In order to alert users when a password they are using has been compromised, Google is releasing a new extension for its Chrome browser. The new feature is called “Password Checkup,” and it will be largely unobtrusive. In fact, it will only alert the user when they attempt to use a password through Chrome that is part of Google’s enormous database of passwords known to have been hacked. It will not be another extension where users are alerted that their password is not secure because it does not contain enough random characters, numbers, etc.
Google has long been interested in protecting Chrome users’ passwords, in part because they are often the very same ones used to access Google services. Furthermore, so many passwords have been already compromised that many are floating around the Internet. The result is user unease about their own security. Password Checkup works on any site someone is trying to log into through Chrome.
Google’s security team has scoured the Internet for lists of compromised passwords and added them to their own database. While they do not deal directly with hackers, they do accept donations of stolen passwords from researchers. They have gathered roughly four billion unique user name and password combinations so far.

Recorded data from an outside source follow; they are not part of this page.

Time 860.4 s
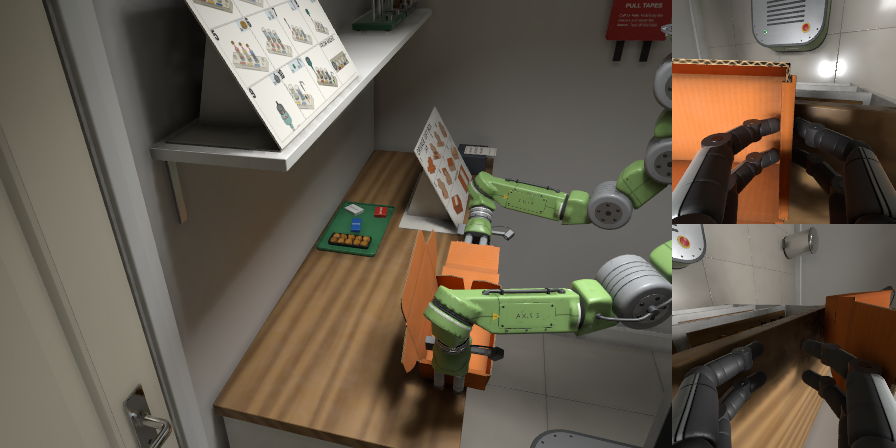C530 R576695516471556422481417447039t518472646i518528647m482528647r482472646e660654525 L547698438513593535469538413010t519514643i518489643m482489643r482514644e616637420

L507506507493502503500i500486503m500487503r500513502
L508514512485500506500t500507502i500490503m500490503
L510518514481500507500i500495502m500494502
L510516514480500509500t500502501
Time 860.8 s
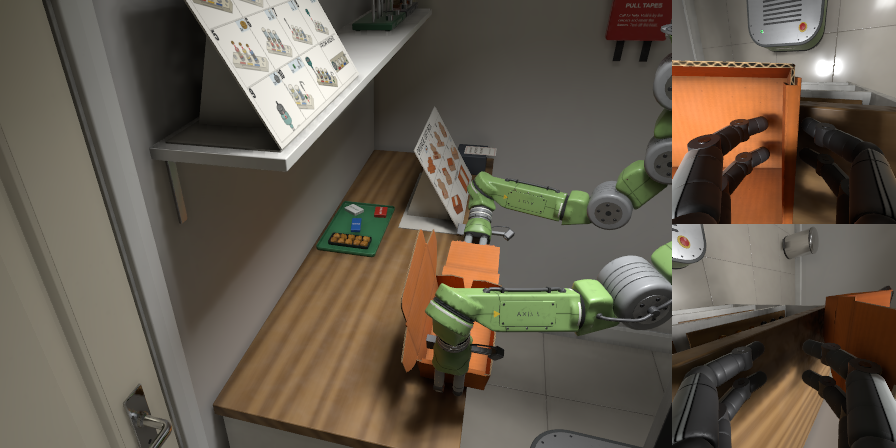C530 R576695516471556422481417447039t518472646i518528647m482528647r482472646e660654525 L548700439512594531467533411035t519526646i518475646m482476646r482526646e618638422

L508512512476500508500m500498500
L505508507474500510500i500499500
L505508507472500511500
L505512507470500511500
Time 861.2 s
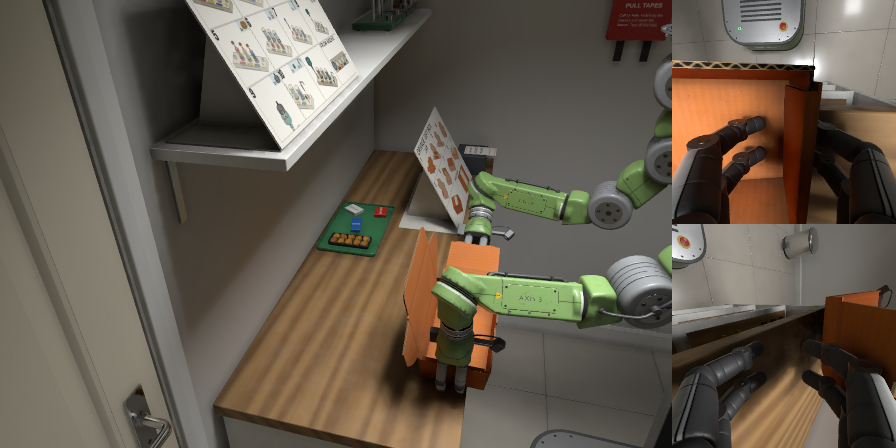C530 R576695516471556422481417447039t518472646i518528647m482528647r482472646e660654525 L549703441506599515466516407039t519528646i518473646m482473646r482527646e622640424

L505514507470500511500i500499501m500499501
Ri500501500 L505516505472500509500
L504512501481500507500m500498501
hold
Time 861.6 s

For years, Google has been detecting when a user attempts to log into a Google services such as gmail through a compromised password and then demanding a reset. Password Checkup takes the same concept and extends it to any site on the Internet, not just those managed by Google. With the release of Password Checkup, Google cautions that they are erring on the side of customer convenience and that the extension is still in the experimental phase.
Because Google is now checking and retaining so many passwords in the effort to protect its users, some fear that they are creating a security risk through developing an enormous database that could be hacked itself. Google’s security team reports that they have made multiple efforts to ensure against this. Among other things, they only collect what information they need to, they scramble and encrypt what data they do find and they use a hashing algorithm for additional security. Google is publishing an academic paper in conjunction with the release of the extension, and they are very much committed to developing and improving it as time goes by.